6/10
Justifiable homicide?
9 February 2017
Warning: Spoilers
My favorite film version of "The Mirror Crack'd" is this one, from 1980, but only because of my great admiration for Angela Lansbury, who plays Jane Marple. The same story was also adapted twice for British TV, with Joan Hickson in 1992 and Julia McKenzie in 2010, and a third time in India as "Shubho Mahurat." I recommend both English versions, particularly the McKenzie, which has terrific performances by Lindsay Duncan and Joanna Lumley, and wisely includes an important character who is left out of the Lansbury version, a photographer named Margot (Charlotte Riley).

Other reviewers have commented on the all-star (and aging-star) cast of this version: Rock Hudson, Elizabeth Taylor, Kim Novak (all near the end of their careers), and Tony Curtis, who is blessed with a strong, wise-cracking character. None of the four were great film actors, in my view, but they were pros and they handle this material well, especially in the scenes they are lucky enough to share with the divine Edward Fox, who plays Dermot Craddock, a Scotland Yard inspector and Marple's nephew.

This review is less about the movie, which is an intricately constructed murder mystery, baffling and thus satisfying. Instead, I wonder about one particular aspect of it: how the audience is meant to feel about the murderer, her motivation and her justification. (The spoiler alert is serious because I just revealed the murderer's gender, and will soon specify her name.) If the story had continued, putting her on trial, I'd have convicted her without a second thought, in spite of all the admiration and sympathy heaped on her by the other characters and, I think, the creators, perhaps including Christie herself (I haven't read the book).

The murderer is Marina Rudd (Elizabeth Taylor), an actress trying to make a comeback with the help of her director/husband (Rock Hudson).

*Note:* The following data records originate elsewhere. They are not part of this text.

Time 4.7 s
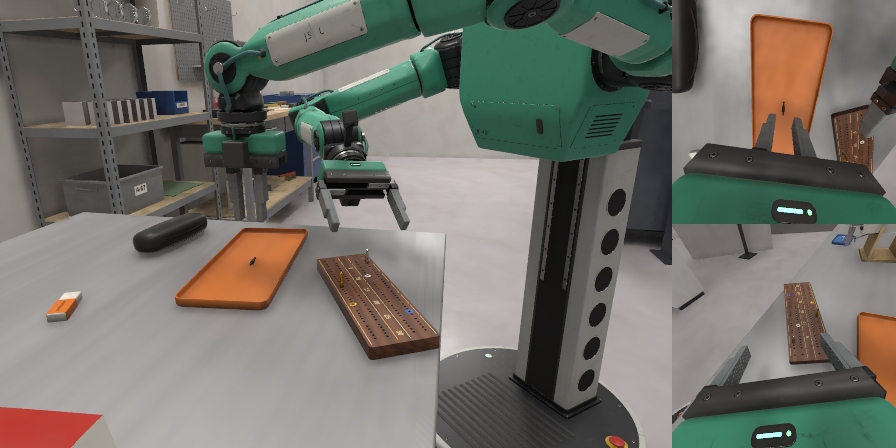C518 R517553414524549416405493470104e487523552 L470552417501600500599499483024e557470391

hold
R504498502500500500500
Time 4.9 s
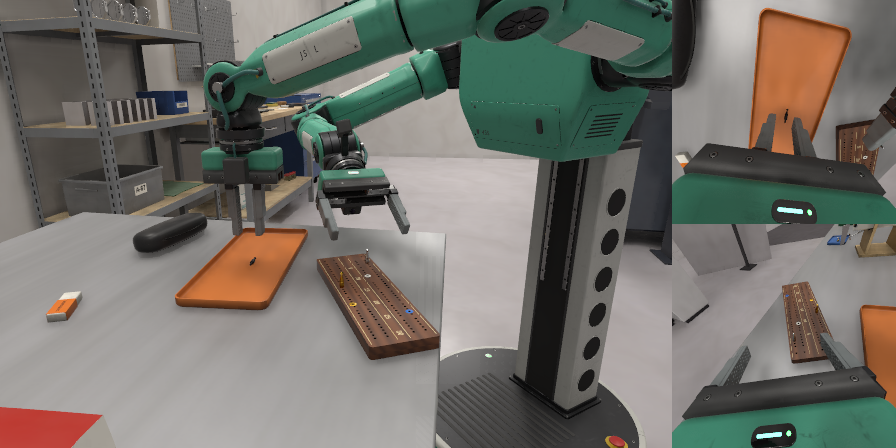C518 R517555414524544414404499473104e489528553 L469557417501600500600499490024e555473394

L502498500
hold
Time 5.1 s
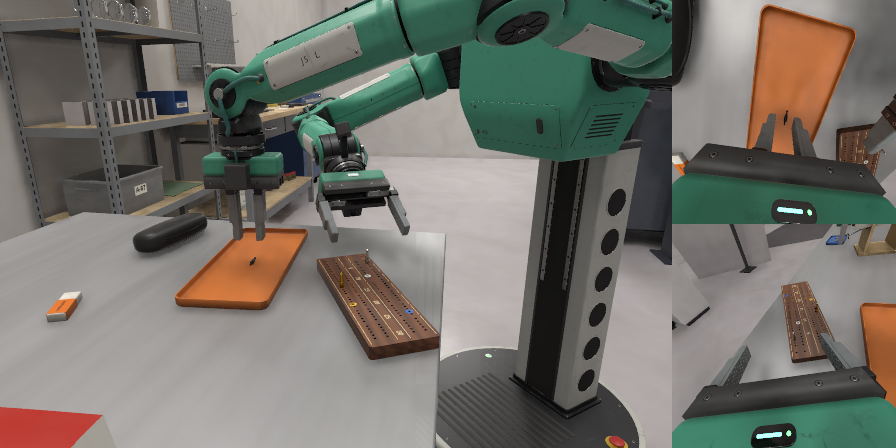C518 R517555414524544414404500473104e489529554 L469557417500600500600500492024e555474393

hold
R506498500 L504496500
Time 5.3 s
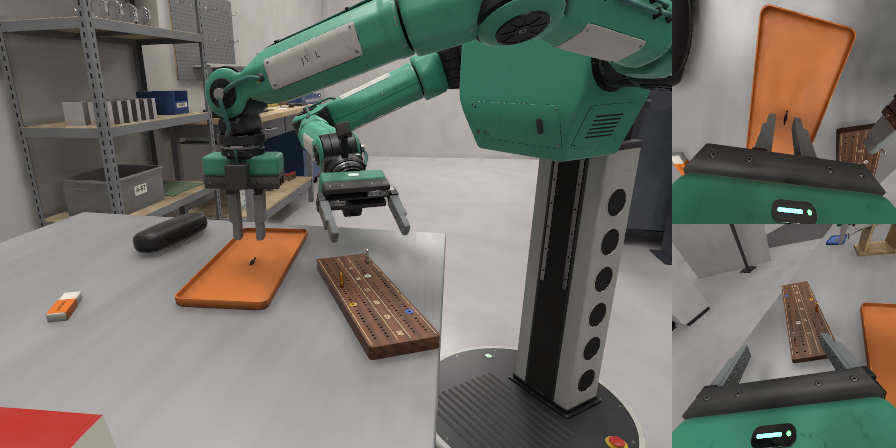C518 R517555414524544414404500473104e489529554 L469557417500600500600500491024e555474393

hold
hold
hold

She is emotionally fragile, barely holding herself together as the location shoot begins in St Mary Mead, Marple's village. The murder happens at a party the Rudds host to meet their new neighbors, including a flibbertigibbet named Heather-- an ardent fan. Within minutes of politely listening to Heather prattle about having met her before, during the war, Marina realizes that Heather was the vector who exposed her to German measles while she was pregnant, a pregnancy that had not been easy to achieve, and indeed had followed the adoption of three children (one of whom was Margo, a girl Marina so neglected that she doesn't even recognize her as the party's photographer). Because of rubella, Marina's son was born with a neurological disorder, which overwhelms Marina: she commits him to an institution and has a nervous breakdown, which tanks her career. Now, meeting Heather, the innocent vector, Marina's immediate response is murder: she poisons her cocktail within minutes of meeting her.

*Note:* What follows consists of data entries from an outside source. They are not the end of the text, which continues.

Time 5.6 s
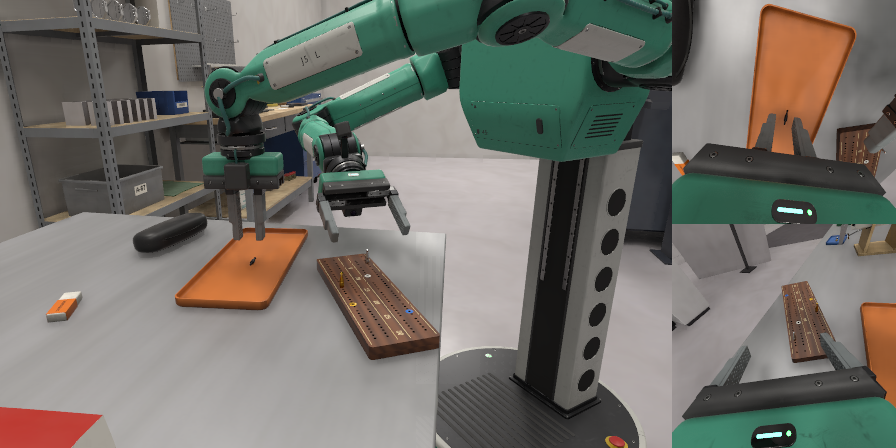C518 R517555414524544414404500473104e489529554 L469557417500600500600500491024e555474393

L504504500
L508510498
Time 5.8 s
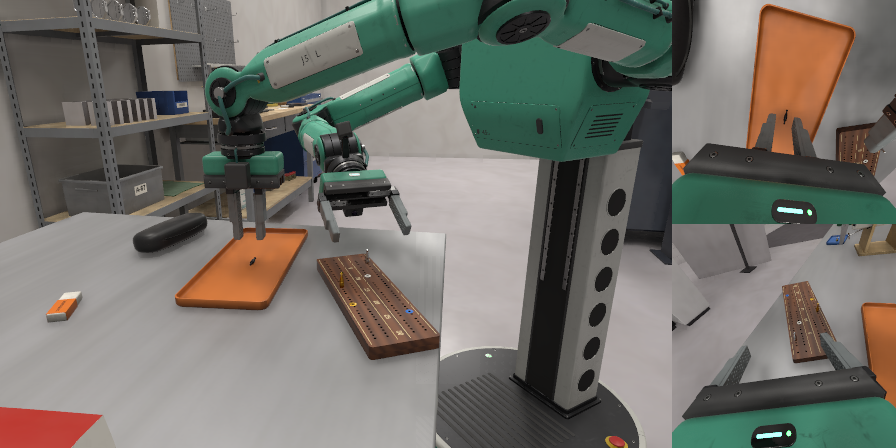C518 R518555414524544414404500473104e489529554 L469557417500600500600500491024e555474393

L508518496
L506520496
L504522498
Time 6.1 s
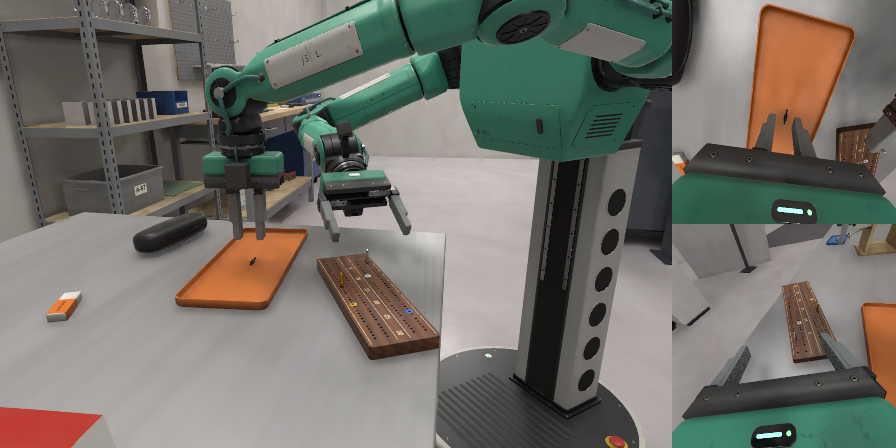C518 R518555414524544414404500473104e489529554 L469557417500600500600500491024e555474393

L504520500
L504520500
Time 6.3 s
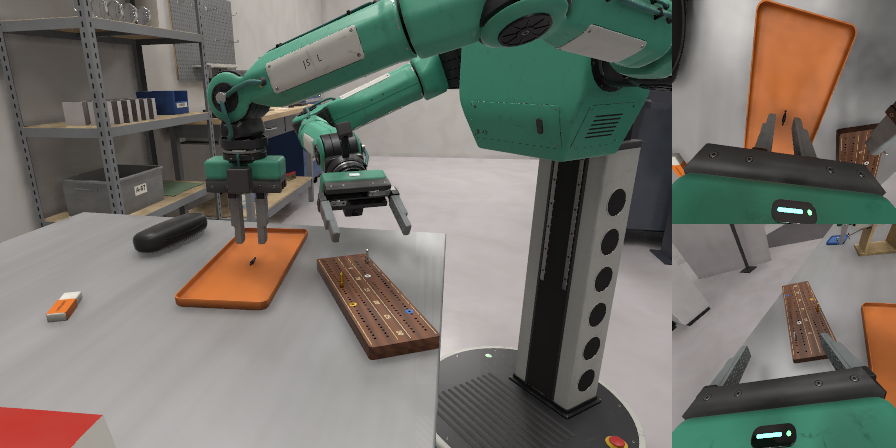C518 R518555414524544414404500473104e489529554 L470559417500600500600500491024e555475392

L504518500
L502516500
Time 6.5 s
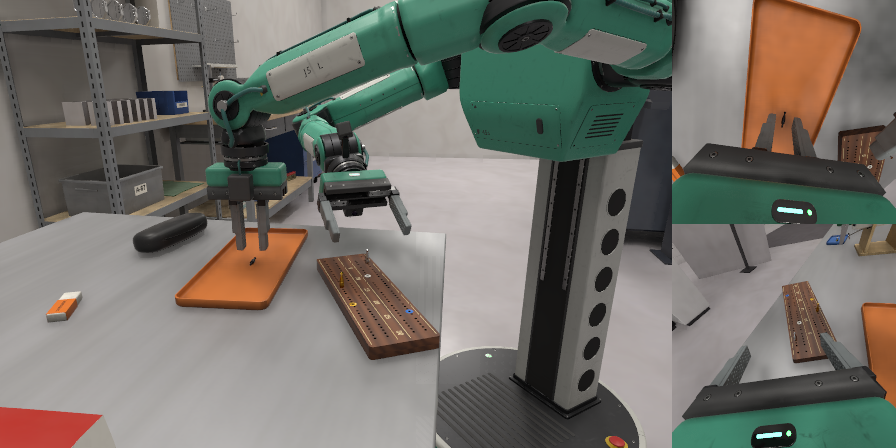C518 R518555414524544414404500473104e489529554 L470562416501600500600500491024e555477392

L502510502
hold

It seems, as I said, from the dialog and the treatment of Marina Rudd, that we are meant be sympathetic. Well, count me out. Even the fact that she may have been based on Gene Tierney's life didn't sway me. I was appalled at how monumentally self-centered she was-- not just neglecting her adopted children and abandoning her disabled son, but murdering the woman who had, in all innocence, exposed her to rubella, then murdering her assistant Ella (Geraldine Chaplin) because she *might* have witnessed the poisoning. (A précis of the original novel informs me that Marina also kills the butler because he also *might* know too much.)

There is no arrest, no trial, because Marina croaks. It's either suicide by overdose, or she is assisted by her husband, or possibly, her husband kills her to spare her the charge of multiple homicide. It is ambiguous. But I do wonder, if she had survived and there were a trial, would you want the jury to convict her? I know I would.